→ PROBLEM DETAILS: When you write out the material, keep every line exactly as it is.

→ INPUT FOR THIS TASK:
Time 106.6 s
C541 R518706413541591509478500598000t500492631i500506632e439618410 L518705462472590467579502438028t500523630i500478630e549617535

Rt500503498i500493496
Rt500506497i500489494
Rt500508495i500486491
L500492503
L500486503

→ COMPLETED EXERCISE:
Time 106.6 s
C541 R518706413541591509478500598000t500492631i500506632e439618410 L518705462472590467579502438028t500523630i500478630e549617535

Rt500503498i500493496
Rt500506497i500489494
Rt500508495i500486491
L500492503
L500486503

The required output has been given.